No matter how they got here, the nuns share a deep commitment to their faith and to one another.

"We consider it like marriage," said Sister Barbara. "Something sacred. Not to be taken lightly without adequate thought and prayer and experience."

Their days are rigidly scheduled, with time for prayer, work and communal gatherings. They don't take a vow of silence, though they do abide "an observance of silence," Sister Barbara said, so as not to forget their reason for being at the monastery, which is to "praise God, to love God and to serve God. You just can't do that and be chattering all day."

But that doesn't mean a nun won't yell for her sisters to come quick when one of the monastery's beloved pet dogs, Amber and Jesse James, is doing something ridiculously cute on the lawn.

After all, they didn't take a vow of dullness, which becomes clear on cheese-making day. They pull on their sunflower smocks and knee-high rubber boots, and go to work in the cheese barn down the hill from the monastery.

The nuns save their chattering for Thursdays. The cheese-making process begins with a Wednesday delivery of about 6,000 pounds of milk, which will result in about 600 pounds of cheese. The milk, from a Shenandoah Valley farm, is pasteurized and a culture added to produce curds.

 

* * * * *

As with the chores at the monastery, everyone pitches in to make the Gouda, a soft, mild cheese prepared with a Dutch recipe (and to clean up afterward, which is nearly a weeklong proposition to make sterile the stainless-steel-and-cinderblock industrial kitchen for the next week's batch). The sisters clearly enjoy themselves, though the work is hot and physically demanding, whether it's stirring the heated curds and whey or quickly packing and pressing the cheese in form-shaping hoops during an extremely time-sensitive stage.

 

Asked if the sisters ever utter bad words when things don't go according to plan, Sister Barbara said, "Not out loud."

In 2007, the nuns installed a new pressing machine from Finland. "Quite an invention," Sister Claire said appreciatively on a recent Thursday as she cut the sheetlike curds that came out of the contraption. The machine greatly reduced the strain on the sisters' aging backs and shoulders. Even so, the work is hard; the nuns' strong hands and muscled arms are evidence of that.
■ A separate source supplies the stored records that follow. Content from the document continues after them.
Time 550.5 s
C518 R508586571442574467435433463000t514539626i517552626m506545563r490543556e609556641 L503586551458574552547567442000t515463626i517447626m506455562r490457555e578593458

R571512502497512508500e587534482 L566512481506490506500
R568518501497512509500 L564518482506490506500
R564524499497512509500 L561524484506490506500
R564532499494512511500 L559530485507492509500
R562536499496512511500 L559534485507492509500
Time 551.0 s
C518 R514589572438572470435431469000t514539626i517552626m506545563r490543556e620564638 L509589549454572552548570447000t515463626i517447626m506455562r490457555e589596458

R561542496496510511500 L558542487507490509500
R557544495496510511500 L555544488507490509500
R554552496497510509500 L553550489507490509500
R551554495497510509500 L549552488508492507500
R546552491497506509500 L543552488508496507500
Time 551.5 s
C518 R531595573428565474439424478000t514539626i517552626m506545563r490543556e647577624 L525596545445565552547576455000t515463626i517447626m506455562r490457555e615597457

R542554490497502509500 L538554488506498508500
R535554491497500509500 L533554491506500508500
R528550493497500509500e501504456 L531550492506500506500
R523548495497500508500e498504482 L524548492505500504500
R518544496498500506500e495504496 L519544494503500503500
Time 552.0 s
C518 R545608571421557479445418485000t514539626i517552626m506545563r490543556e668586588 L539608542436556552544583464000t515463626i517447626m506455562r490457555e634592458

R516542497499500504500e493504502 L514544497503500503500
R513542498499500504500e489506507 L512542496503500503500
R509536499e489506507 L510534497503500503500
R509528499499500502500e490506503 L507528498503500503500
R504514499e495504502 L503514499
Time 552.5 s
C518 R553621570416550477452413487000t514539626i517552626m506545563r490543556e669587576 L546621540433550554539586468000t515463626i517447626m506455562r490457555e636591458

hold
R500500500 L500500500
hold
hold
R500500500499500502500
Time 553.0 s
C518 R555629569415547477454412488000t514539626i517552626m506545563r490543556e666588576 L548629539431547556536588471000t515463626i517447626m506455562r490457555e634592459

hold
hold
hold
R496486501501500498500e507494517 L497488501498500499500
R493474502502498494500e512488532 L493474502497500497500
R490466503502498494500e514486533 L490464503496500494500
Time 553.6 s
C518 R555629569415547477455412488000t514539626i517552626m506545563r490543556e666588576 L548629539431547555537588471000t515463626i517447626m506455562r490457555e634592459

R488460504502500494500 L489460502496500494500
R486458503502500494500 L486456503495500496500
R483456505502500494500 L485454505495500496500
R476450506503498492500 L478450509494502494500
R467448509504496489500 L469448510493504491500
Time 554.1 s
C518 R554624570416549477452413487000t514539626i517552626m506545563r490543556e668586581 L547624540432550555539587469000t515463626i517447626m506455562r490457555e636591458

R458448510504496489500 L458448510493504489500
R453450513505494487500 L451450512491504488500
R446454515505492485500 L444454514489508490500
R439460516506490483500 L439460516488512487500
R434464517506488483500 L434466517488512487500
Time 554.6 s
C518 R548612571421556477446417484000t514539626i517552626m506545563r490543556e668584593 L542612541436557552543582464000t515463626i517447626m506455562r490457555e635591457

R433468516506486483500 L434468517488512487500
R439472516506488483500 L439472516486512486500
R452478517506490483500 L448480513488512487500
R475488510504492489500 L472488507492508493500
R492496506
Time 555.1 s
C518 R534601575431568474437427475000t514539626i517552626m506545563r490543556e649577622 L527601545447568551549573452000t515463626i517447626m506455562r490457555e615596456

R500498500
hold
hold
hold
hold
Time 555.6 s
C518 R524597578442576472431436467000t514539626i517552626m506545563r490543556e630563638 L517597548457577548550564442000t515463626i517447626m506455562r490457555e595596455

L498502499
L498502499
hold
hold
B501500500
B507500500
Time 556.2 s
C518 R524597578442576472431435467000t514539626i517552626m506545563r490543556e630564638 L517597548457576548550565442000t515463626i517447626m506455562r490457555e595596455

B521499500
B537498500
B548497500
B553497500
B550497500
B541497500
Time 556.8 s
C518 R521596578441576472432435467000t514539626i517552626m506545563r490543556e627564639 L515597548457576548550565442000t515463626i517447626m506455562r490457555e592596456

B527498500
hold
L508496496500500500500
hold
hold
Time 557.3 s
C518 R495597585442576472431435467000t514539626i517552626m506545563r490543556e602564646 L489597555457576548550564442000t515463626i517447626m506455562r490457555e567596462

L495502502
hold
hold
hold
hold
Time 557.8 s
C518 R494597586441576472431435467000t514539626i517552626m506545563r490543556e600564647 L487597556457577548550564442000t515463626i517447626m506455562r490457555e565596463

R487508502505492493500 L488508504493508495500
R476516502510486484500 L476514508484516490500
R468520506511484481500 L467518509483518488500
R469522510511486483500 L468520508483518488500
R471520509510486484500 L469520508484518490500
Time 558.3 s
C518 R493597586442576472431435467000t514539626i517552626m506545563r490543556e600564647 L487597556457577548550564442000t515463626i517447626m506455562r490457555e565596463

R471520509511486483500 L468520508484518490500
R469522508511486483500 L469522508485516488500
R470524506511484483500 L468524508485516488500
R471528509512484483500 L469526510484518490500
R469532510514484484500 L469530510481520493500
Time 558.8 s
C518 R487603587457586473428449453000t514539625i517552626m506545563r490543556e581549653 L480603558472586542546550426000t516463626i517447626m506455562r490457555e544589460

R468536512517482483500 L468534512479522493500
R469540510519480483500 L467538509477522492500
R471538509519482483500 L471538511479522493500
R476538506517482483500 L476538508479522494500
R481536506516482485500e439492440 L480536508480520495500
One joked they didn't need gym memberships.

After the cheese takes shape and the whey is drained away, the rounds of Gouda float overnight in a cold brine — "saltier than the Dead Sea," said Sister Barbara — and later will be hand-painted with a special rind that preserves the cheese and provides a surface for a protective coating of wax. The cheese is allowed to age, enabling development of a richer flavor, for several weeks to several months.

The nuns sell all of the Monastery Country Cheese they can make — with travel and other responsibilities, they make cheese about 30 times a year — and have no intention of increasing production. The income derived from the cheese is sufficient for their needs, and they don't want their cheese-making to take away from their spiritual pursuits.

The months leading up to Christmas are the busiest for sales. The nuns sell by phone, mail or in person; they haven't advanced to online sales. Visitors are welcome at the monastery every day to worship or pray in the tiny chapel, or to buy cheese. But don't expect a fancy little gift shop. The nuns will welcome you in and then go fetch a 2-pound wheel of Gouda from their refrigerator.

"People always say to me, 'Sister, can you just rub your hand over it or bless it with holy water and all the calories and cholesterol will go away?' " said Sister Barbara. "Afraid not. Moderation, you know."

However, she does tell such questioners that the cheese contains secret ingredients: "Love and prayer."